People say women shouldn’t involve themselves in politics because it never ends well

One Woman’s Week, with Karen Fenessey
The last time four young Russian women tore up the rulebook and rocked the world was during the Olympic gymnastics finals.

Assange could take a more burlesque, nipple-tassled approach

Who can forget the superhuman performances of floor champion Viktora Komova or ‘Queen of the Bars’ Aliya Mustafina?

Sadly, Pussy Riot are more like Queen of the Behind Bars. And let me assure you from personal experience, it’s not so easy to do three roly-polies in a row across a 4x6ft cell, especially when wearing a scratchy nylon balaclava.

People say women shouldn’t involve themselves in politics because they invariably end up in prison. But I don’t see Madonna doing massive tweets about mischievous galah, Julian Assange.

Confined to the embassy, Julian’s daily pleasures are reduced to high scores on Bejewelled Blitz and the occasional terse memo from the Ecuadorian tourist board about his posting Tumblr pictures of the lacklustre canteen lunches.

Assange could take some tips from the Russian girls on getting pop stars to notice him.

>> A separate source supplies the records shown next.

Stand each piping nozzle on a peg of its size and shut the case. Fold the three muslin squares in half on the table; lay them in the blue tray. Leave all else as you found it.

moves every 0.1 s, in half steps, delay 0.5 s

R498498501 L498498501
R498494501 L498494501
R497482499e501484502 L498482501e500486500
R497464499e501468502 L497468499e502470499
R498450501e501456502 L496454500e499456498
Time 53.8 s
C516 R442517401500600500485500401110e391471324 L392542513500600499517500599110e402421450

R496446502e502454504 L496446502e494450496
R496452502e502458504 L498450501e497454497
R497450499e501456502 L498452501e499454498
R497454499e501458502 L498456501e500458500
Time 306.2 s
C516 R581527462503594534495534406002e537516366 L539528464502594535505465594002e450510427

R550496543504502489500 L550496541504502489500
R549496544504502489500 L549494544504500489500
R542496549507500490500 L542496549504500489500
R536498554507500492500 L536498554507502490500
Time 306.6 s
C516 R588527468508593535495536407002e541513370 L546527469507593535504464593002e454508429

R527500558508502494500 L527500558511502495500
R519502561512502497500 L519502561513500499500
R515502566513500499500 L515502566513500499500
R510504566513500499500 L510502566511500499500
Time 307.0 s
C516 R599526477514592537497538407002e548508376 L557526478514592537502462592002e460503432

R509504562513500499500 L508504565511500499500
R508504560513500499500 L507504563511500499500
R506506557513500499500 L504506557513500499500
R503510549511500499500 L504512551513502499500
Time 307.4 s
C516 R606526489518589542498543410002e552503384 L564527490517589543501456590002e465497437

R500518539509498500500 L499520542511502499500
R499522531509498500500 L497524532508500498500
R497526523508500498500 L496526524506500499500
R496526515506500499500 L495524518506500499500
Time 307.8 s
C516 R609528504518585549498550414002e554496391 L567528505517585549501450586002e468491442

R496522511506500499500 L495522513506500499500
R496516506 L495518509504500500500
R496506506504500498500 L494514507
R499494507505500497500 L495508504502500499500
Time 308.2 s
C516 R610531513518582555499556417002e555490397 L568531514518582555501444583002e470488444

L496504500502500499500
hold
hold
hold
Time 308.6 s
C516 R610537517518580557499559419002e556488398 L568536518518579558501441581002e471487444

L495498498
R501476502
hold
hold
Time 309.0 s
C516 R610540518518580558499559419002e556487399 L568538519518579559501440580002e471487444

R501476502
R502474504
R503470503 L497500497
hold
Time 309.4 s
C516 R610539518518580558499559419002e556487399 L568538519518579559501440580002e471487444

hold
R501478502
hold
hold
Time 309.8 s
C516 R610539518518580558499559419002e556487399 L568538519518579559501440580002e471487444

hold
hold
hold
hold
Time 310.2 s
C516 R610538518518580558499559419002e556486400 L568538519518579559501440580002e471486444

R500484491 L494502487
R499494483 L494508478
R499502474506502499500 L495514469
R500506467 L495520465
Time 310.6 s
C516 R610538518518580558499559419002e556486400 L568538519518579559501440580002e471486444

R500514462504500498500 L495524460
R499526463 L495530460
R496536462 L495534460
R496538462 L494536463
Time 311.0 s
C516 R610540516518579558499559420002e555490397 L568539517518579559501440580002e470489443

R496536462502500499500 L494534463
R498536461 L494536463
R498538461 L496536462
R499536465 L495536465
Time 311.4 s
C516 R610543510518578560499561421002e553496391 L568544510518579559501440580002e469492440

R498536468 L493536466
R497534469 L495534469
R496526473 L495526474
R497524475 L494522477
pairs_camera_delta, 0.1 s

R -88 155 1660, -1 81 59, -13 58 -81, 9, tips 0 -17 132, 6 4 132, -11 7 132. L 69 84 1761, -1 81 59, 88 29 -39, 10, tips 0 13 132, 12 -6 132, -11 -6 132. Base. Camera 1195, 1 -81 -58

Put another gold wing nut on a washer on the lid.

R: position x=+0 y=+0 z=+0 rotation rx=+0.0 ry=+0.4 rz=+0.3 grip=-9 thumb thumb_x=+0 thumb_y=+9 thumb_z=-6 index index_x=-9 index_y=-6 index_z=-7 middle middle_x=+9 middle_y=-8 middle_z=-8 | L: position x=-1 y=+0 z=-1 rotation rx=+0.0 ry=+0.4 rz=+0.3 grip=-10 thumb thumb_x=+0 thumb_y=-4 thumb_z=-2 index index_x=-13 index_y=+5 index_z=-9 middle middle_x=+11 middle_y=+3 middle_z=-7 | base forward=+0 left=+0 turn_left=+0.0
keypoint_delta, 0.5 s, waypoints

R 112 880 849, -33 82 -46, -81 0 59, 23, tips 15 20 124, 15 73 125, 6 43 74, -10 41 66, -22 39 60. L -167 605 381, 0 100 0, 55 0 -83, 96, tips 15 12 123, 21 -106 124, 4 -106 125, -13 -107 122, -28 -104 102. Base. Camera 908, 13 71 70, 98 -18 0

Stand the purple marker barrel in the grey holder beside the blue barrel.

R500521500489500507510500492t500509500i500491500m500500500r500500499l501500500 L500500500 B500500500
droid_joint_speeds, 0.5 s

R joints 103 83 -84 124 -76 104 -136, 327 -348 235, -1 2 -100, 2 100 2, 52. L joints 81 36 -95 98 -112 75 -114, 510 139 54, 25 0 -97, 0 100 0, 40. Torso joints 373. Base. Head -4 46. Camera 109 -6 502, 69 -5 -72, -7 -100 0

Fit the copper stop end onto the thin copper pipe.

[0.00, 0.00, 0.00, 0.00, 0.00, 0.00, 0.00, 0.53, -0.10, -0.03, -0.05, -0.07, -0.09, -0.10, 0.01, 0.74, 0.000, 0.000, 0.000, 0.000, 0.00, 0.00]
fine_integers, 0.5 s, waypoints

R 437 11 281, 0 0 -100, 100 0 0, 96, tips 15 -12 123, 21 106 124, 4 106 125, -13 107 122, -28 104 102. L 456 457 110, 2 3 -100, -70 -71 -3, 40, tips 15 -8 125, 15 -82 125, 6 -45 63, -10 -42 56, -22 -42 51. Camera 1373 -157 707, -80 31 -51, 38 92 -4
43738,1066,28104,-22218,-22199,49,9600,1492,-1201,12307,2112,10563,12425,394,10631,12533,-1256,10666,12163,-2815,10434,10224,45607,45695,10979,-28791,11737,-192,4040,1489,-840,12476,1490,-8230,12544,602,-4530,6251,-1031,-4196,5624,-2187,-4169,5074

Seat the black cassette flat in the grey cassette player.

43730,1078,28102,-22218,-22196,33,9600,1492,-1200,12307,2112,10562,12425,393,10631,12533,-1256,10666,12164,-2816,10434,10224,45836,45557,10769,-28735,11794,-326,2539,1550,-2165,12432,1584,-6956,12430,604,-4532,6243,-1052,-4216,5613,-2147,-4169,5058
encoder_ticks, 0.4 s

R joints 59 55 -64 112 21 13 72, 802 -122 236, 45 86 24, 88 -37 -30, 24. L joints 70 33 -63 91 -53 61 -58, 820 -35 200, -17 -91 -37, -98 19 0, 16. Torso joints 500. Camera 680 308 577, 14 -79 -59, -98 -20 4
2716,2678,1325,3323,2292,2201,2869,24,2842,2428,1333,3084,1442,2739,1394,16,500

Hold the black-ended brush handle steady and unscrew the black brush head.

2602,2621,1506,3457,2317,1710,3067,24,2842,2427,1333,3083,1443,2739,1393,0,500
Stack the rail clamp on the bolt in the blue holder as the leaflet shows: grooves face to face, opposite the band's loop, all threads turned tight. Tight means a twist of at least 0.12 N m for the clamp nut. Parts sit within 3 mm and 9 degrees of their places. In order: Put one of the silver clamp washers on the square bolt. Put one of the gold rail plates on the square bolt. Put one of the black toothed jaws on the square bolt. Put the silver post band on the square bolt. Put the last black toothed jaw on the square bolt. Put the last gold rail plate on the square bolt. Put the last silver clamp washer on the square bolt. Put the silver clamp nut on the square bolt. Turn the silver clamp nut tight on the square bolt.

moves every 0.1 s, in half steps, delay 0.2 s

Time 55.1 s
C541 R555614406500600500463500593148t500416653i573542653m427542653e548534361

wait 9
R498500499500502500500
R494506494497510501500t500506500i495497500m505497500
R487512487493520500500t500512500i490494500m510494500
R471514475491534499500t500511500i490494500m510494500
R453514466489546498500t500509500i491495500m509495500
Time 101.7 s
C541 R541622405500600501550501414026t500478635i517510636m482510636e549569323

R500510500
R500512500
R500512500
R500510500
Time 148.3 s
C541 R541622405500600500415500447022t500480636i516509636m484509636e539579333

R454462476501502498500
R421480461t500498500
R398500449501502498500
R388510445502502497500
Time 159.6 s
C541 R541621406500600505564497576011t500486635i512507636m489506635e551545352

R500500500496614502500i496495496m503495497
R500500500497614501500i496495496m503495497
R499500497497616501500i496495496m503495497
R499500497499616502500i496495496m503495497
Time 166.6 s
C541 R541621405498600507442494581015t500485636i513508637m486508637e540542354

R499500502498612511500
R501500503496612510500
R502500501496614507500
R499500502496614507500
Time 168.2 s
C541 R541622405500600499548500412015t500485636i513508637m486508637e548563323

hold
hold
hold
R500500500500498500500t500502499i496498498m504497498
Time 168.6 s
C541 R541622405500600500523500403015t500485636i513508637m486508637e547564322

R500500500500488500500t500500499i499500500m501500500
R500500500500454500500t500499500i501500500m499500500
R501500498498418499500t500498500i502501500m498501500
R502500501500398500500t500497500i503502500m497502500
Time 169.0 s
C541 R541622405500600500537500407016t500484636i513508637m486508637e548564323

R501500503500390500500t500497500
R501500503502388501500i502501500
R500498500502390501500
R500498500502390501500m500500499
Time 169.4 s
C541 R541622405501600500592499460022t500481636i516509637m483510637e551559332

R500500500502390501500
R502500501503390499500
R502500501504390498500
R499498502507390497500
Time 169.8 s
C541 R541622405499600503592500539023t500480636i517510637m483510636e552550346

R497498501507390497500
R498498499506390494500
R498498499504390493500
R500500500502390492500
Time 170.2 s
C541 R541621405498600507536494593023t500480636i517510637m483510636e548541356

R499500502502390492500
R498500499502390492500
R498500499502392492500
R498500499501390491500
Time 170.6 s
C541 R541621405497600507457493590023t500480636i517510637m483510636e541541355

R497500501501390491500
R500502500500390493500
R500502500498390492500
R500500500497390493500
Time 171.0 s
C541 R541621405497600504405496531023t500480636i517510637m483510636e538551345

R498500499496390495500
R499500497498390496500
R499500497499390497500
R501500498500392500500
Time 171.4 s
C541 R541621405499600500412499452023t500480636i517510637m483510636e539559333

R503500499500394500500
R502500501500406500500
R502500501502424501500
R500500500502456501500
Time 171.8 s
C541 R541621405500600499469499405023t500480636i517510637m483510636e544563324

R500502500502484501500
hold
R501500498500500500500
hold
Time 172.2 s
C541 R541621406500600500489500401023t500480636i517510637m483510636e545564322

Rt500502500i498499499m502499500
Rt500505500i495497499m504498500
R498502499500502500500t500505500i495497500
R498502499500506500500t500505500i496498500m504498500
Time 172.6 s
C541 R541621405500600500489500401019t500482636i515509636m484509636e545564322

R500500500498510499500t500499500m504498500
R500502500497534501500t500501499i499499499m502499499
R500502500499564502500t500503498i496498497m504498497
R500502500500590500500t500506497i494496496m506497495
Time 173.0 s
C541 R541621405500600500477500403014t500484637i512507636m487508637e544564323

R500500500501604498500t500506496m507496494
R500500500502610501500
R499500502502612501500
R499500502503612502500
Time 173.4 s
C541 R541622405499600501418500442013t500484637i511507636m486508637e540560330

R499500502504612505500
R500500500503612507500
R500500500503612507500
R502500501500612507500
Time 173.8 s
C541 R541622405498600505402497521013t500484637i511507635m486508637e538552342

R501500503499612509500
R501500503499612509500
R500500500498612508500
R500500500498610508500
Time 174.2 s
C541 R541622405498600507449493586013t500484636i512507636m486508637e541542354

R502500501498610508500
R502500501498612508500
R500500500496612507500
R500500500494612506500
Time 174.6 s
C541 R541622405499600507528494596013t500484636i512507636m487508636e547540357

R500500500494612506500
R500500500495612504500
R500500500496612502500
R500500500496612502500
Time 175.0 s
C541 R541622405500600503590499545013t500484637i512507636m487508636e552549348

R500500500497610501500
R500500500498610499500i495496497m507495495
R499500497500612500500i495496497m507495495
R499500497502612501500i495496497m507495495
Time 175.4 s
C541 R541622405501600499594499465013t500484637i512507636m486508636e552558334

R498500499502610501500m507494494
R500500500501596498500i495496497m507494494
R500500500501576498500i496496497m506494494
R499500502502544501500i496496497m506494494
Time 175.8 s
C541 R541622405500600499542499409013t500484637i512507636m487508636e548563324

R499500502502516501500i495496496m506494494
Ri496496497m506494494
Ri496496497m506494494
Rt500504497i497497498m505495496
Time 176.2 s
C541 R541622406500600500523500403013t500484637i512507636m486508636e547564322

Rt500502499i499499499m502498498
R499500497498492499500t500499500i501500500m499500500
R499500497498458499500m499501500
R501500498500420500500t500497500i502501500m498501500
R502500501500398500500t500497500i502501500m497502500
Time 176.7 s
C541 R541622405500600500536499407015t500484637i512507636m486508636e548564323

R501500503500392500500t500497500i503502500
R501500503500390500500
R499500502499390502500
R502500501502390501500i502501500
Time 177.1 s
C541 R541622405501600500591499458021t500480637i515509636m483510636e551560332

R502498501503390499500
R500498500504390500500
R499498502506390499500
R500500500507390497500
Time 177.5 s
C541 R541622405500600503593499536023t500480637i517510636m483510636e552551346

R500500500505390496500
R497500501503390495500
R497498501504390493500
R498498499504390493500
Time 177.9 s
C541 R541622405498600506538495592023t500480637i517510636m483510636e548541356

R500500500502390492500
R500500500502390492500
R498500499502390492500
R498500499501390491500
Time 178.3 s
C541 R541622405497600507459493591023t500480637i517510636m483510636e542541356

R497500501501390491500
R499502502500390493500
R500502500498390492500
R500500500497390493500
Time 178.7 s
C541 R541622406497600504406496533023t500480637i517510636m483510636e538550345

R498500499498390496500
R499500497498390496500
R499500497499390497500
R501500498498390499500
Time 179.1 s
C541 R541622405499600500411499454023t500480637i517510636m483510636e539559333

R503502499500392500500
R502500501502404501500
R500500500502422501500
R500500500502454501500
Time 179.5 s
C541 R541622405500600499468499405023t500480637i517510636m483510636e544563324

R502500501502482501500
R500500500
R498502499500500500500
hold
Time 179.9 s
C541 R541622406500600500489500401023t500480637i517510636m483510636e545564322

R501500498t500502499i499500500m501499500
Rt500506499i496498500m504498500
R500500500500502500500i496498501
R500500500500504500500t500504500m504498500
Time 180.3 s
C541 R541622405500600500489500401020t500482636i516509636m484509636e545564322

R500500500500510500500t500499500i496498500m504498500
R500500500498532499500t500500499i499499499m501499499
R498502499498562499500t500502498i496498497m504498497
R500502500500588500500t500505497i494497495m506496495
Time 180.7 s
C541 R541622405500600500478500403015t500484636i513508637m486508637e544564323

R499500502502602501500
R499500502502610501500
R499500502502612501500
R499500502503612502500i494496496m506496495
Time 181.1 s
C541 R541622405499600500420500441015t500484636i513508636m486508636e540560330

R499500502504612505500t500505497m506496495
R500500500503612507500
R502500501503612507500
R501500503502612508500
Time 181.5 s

Even without a vagina he could inject a bit of pop cultural razzle dazzle into his polemic.

Perhaps the next time he wants to address the world from a South American balcony, he could spice things up with some deafening feedback, jerky movements and a rendition of Don’t Cry for Me Argentina.

He could also make use of interesting head decoration. Julian is lucky to have a blank canvas regarding hair and I’m sure any old Ecuadorion lacky could nip to Boots for some Nice n Easy.

I would recommend fiery ginger like the guy out of Homeland and Mick Hucknell: when he sings, people really listen – and it will definitely make the FBI think twice before pulling the trigger.